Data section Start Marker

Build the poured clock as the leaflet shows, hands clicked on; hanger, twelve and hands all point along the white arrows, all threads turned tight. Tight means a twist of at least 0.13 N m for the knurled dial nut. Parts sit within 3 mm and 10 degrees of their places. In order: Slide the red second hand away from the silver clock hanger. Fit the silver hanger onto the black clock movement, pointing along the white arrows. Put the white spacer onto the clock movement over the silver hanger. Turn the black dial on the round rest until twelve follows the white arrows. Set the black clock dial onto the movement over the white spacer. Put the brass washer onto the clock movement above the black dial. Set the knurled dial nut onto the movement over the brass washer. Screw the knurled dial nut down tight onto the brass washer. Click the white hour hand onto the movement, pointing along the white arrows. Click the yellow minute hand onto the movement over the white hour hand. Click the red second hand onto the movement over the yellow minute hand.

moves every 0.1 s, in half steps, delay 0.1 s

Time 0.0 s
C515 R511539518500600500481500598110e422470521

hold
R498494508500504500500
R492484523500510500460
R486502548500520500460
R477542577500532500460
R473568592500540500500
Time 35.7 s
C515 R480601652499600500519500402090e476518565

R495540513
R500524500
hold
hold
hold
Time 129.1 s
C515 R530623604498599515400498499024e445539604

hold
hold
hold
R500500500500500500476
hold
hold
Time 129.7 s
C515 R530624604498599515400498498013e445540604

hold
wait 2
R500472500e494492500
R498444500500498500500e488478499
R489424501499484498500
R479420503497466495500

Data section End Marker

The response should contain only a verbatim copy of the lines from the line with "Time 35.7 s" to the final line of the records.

Time 35.7 s
C515 R480601652499600500519500402090e476518565

R495540513
R500524500
hold
hold
hold
Time 129.1 s
C515 R530623604498599515400498499024e445539604

hold
hold
hold
R500500500500500500476
hold
hold
Time 129.7 s
C515 R530624604498599515400498498013e445540604

hold
wait 2
R500472500e494492500
R498444500500498500500e488478499
R489424501499484498500
R479420503497466495500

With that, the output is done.